A significant section of the Sunni Arab minority were fighting to restore their domination but they joined the political process by participating in the last elections and are currently negotiating a role in a national unity government. The attempts to provoke civil war are being made by a very isolated minority who know that they are doomed once that national unity government is actually formed. Some insurgency will continue regardless and it may take several more years before an Iraqi democracy is sufficiently consolidated to ask the US to withdraw (expect little gratitude - you really fucked that country over badly with your previous policies).

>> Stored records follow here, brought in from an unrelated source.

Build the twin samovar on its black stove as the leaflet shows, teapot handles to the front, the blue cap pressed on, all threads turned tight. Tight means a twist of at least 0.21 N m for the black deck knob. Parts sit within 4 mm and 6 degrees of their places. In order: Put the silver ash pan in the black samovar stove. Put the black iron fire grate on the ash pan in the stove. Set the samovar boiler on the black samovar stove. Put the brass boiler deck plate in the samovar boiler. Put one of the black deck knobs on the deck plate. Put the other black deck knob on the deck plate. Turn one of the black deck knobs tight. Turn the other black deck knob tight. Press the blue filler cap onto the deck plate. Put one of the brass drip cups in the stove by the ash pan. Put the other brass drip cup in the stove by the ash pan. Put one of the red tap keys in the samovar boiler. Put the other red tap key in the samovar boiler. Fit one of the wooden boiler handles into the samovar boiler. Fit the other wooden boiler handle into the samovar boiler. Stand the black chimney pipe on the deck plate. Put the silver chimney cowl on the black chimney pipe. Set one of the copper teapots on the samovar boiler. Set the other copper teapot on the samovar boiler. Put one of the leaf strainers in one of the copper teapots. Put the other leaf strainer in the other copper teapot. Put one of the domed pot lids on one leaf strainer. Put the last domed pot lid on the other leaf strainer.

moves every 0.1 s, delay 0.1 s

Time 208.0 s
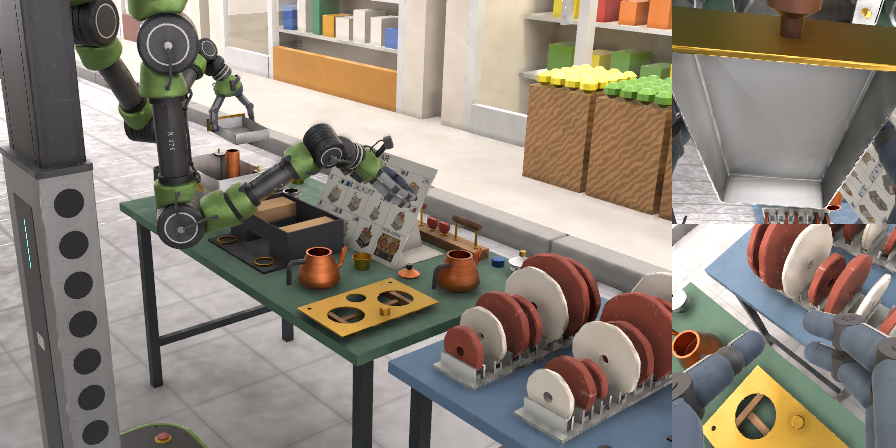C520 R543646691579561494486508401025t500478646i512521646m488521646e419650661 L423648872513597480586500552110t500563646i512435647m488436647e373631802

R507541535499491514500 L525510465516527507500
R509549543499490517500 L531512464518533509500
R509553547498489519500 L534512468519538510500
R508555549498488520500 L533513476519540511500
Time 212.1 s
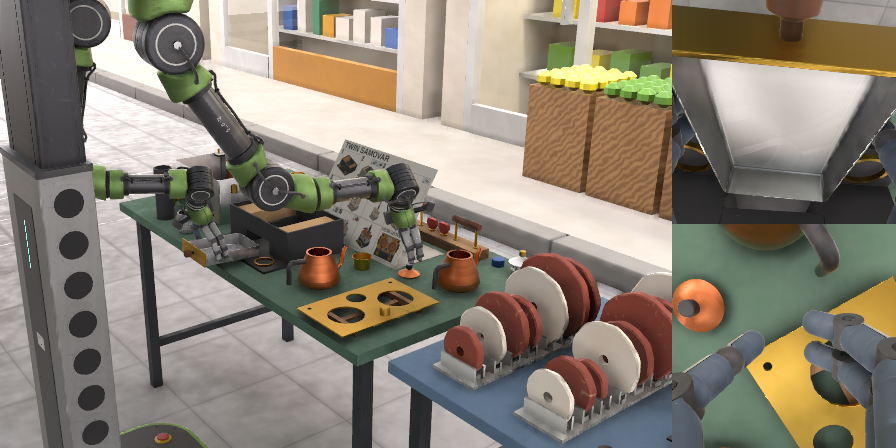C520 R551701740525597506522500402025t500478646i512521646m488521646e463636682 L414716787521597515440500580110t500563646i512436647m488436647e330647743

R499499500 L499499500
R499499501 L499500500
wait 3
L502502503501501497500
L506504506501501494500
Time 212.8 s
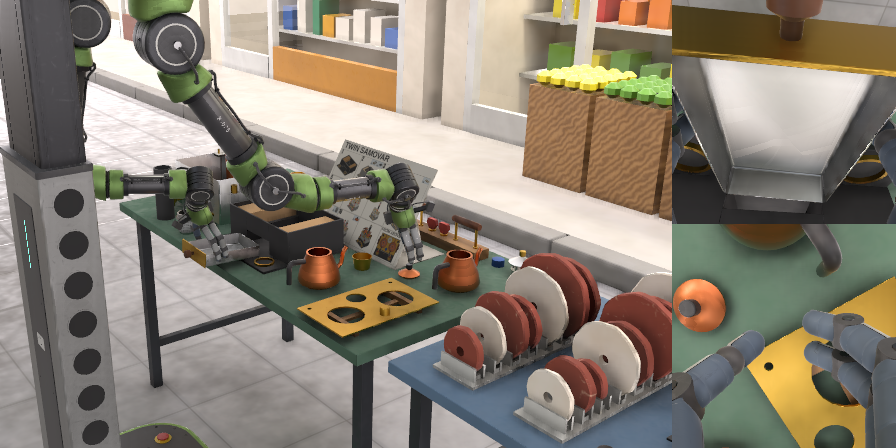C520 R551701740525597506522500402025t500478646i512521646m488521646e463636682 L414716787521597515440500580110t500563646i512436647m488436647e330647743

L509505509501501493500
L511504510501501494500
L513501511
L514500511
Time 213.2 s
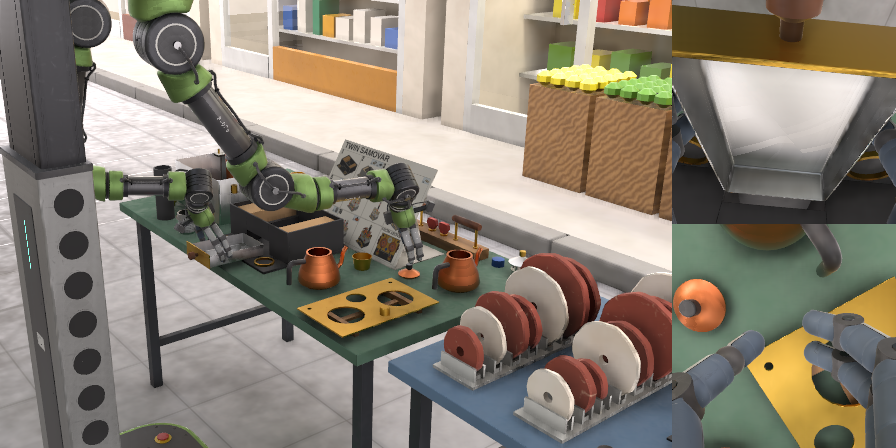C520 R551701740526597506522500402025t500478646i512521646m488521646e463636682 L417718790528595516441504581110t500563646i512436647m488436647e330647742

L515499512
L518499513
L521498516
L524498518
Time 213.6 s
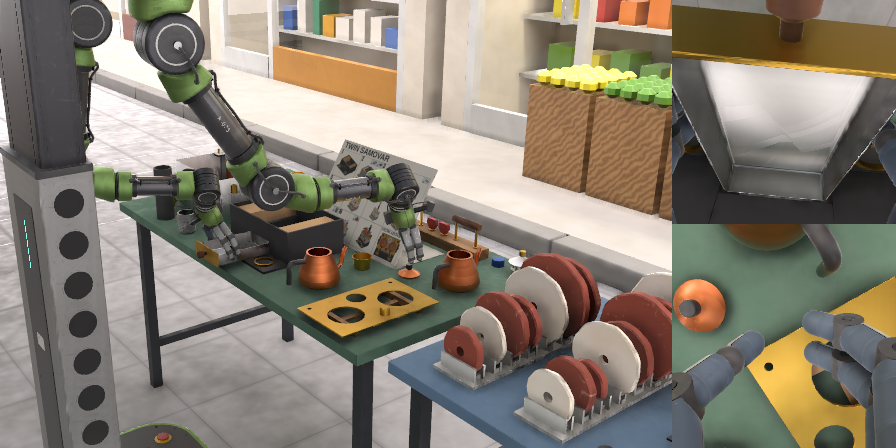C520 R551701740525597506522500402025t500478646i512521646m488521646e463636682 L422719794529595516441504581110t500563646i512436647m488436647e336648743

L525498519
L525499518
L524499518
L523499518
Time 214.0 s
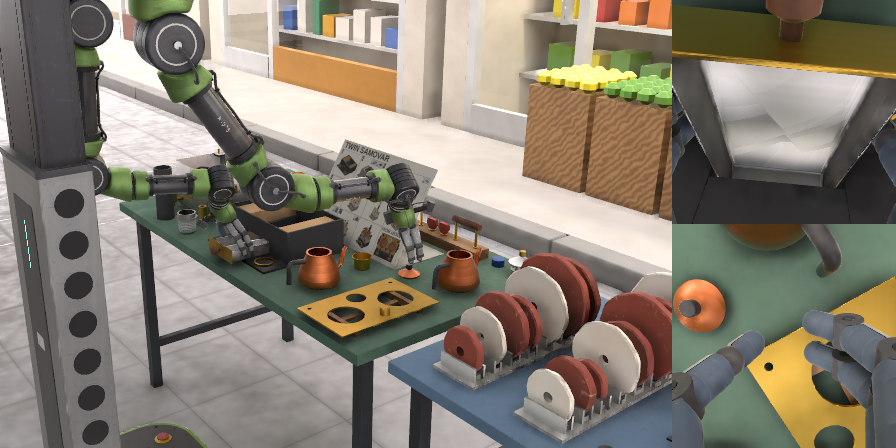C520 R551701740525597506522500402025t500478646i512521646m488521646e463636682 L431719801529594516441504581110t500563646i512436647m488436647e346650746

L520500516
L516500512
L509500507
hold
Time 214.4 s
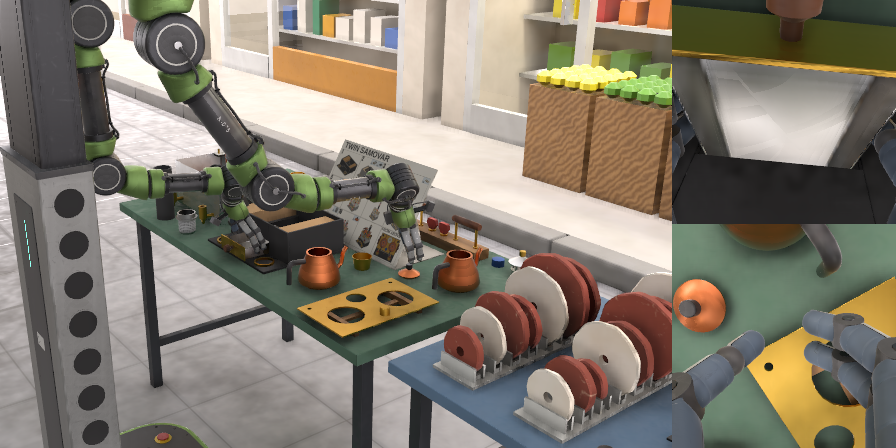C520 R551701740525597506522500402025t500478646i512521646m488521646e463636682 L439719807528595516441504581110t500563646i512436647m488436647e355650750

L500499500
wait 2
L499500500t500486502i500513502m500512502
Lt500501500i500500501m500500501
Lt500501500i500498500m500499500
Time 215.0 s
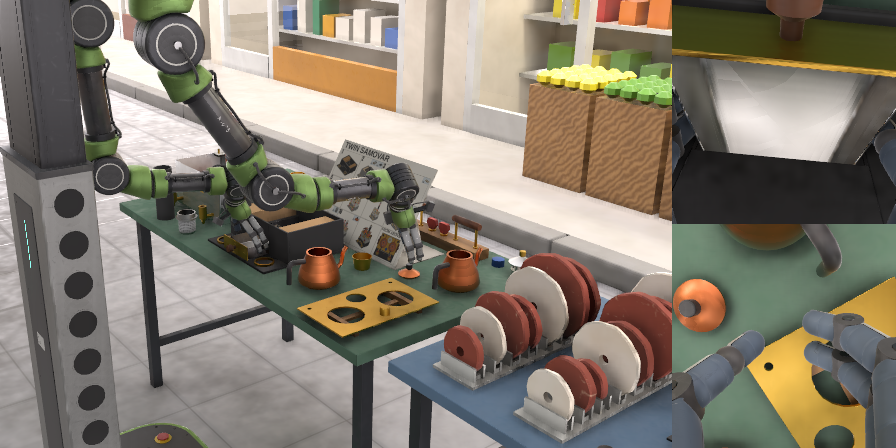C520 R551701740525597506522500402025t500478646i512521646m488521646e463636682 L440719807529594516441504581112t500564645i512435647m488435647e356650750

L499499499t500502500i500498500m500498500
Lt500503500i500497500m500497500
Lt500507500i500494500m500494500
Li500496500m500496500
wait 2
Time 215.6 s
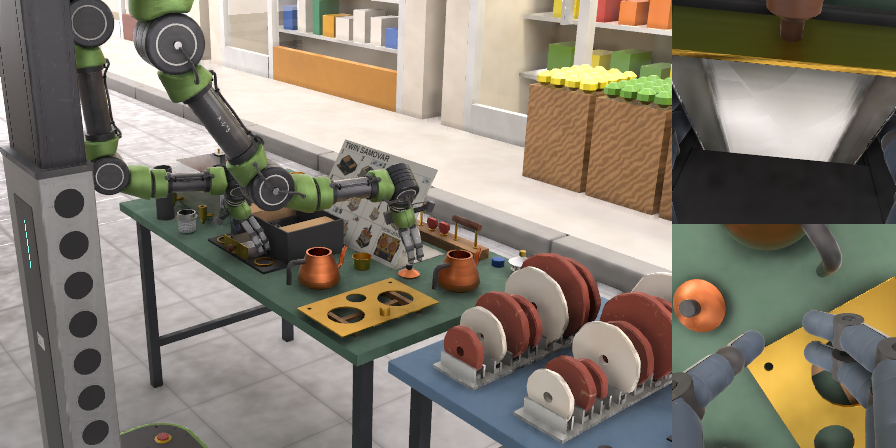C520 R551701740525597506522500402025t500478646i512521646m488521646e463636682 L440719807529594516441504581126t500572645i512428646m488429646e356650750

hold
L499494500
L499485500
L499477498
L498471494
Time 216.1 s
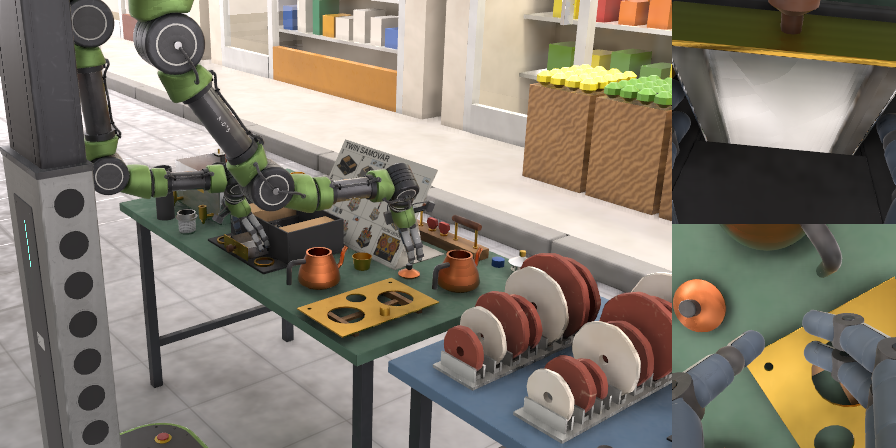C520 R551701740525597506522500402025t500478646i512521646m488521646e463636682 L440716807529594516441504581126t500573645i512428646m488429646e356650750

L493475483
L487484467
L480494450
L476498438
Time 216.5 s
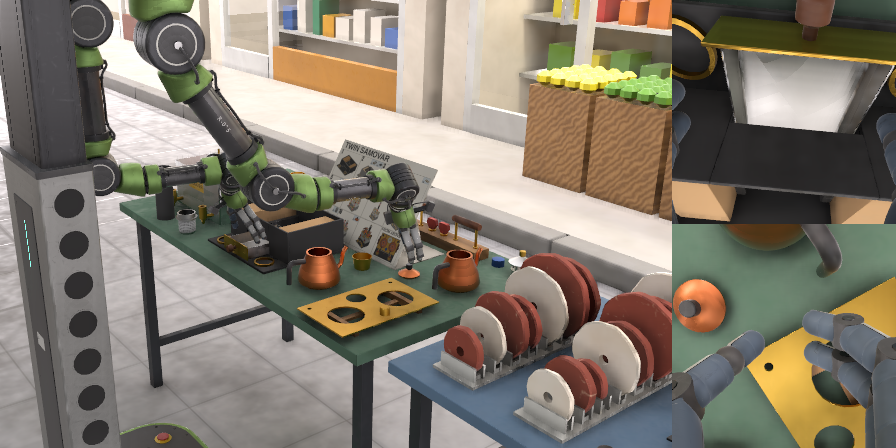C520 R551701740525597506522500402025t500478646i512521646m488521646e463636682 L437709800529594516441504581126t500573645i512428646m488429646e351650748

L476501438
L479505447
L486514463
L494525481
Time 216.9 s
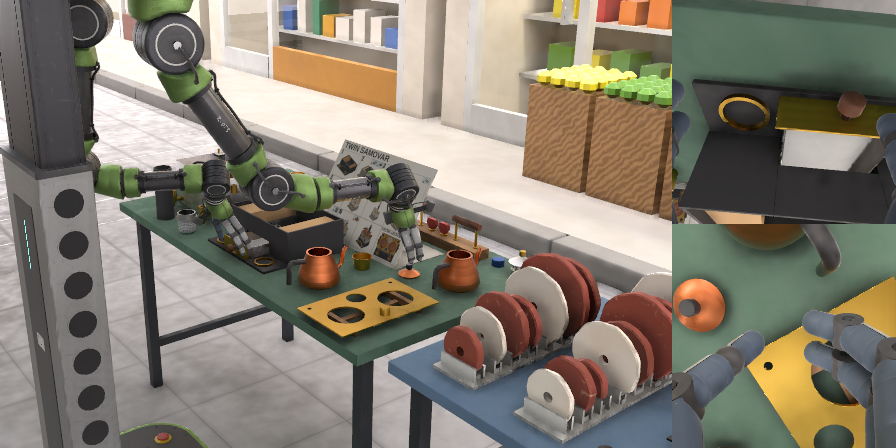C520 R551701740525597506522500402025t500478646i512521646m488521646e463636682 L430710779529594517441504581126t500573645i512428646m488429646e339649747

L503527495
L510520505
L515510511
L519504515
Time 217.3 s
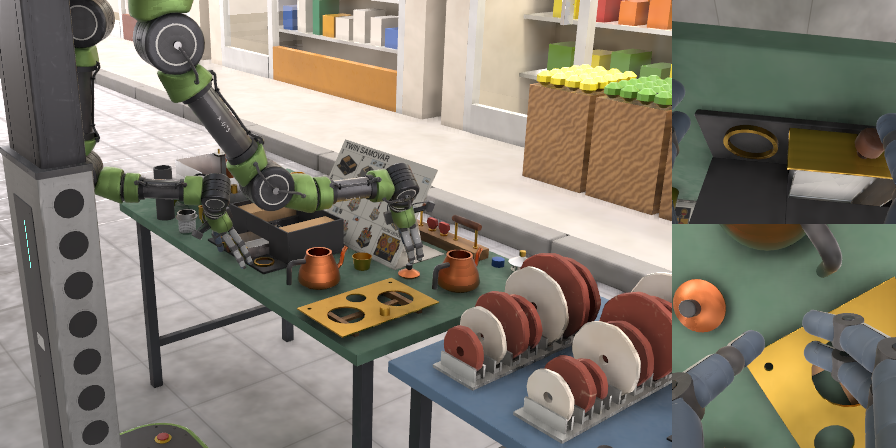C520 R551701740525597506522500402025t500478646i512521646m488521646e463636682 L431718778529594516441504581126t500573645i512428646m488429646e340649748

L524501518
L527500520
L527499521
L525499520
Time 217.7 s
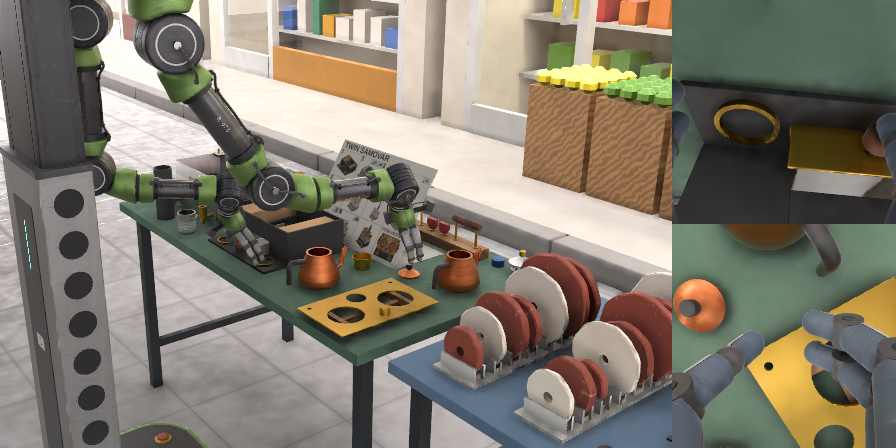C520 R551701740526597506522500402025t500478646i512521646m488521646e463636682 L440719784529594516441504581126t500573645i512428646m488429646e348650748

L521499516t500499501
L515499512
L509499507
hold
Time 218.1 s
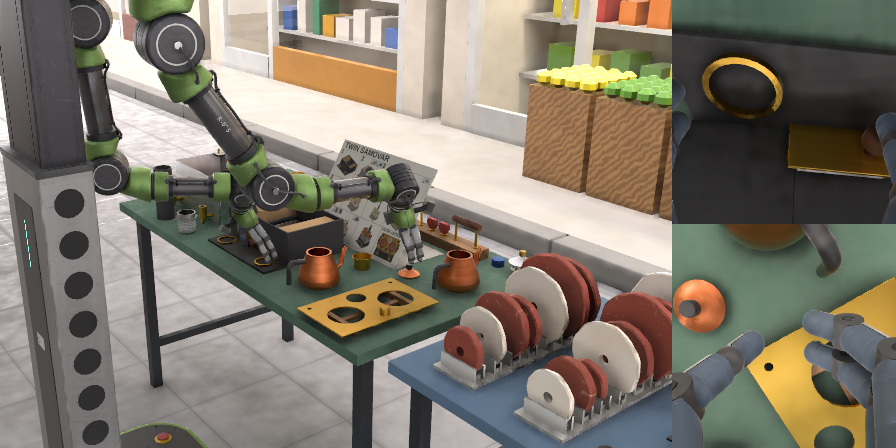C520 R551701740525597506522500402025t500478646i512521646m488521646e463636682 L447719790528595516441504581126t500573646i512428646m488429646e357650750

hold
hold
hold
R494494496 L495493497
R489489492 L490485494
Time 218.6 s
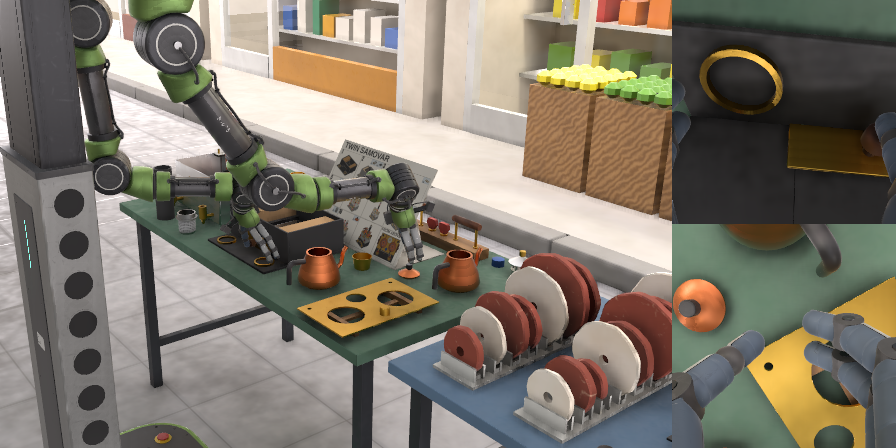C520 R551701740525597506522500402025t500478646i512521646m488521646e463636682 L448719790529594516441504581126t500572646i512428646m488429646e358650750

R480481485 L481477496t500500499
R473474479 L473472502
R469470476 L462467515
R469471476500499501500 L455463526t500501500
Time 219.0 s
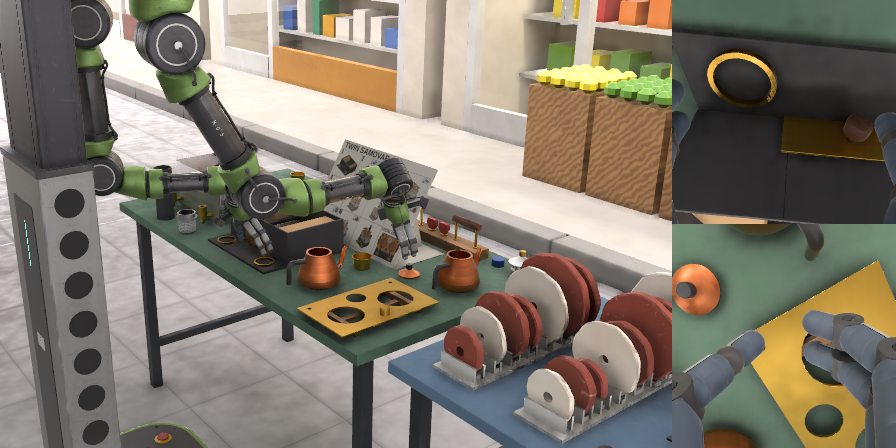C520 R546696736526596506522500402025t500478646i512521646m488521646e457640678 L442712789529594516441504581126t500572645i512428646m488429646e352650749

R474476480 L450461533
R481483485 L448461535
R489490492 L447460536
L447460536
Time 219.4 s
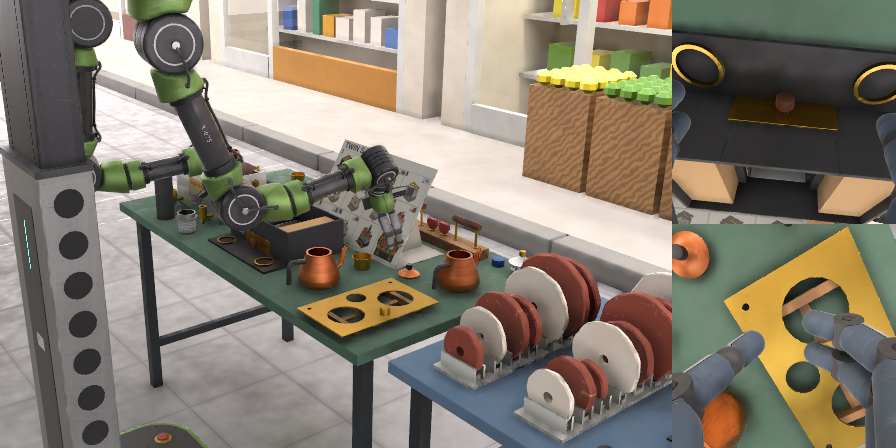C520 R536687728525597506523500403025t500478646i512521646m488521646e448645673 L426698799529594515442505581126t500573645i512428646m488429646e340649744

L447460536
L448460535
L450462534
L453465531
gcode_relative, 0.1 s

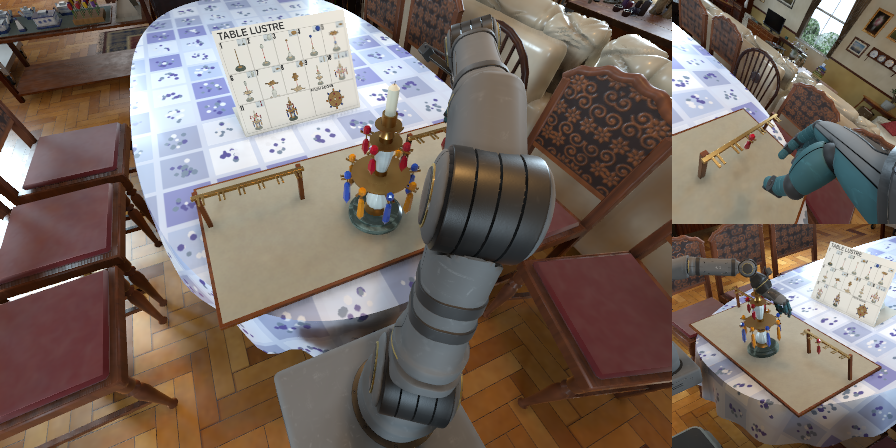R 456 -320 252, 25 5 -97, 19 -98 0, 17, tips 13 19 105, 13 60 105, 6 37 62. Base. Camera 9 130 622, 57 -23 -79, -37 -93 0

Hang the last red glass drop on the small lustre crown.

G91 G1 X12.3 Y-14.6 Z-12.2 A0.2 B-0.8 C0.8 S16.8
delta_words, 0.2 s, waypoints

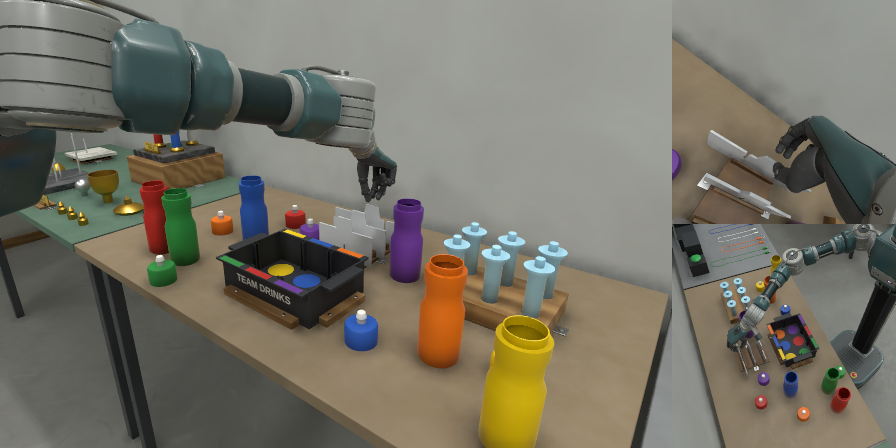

Meanwhile Syria has been forced to withdraw from Lebanon and a united front ranging from the communist party to the Muslim Brotherhood has been formed on a platform to overthrow the Syrian regime and establish free elections. Hezbollah has entered the Lebanese government for the first time. Israel is pulling out of the West Bank as well as Gaza and the Egyptian autocracy is adapting to the reality that the Muslim Brotherhood has more popular support than it does and will enter the government there with as little fuss as Hamas in Palestine.
Opponents of democratic transformation of the region will treat each such development as a blunder and failure by the Bush administration. Supporters of genuine democracy will understand why CIA director Woolsey argued within a month of 9/11 that the US must take the side of the people instead of remaining on the side of "stability" and the existing bankrupt stagnating regimes. (Check the link above).
You might be right that Hilary Clinton is among those Democrats whose support for the war is purely based on cowardice. But even if you were proved right about that you are stuck with the fact that there is a case for the war that you are not even attempting to answer.
Your assumption that Clinton and others who nominally support the war do not really support it would be more convincing if you did in fact answer that case (which for obvious reasons they would not present clearly as their reasons for supporting the war any more than Bush did).
March 22, 2006 5:21 AM | Reply | Permalink
Yes, but he did not call Scalia out for lousy judical decisions, which makes his judgement on that issue, suspect.
March 22, 2006 8:31 AM | Reply | Permalink
"LBJ worst president hands down." That's a strong statement that you've dropped in the middle of this discussion, and without providing a single argument for it. How about it?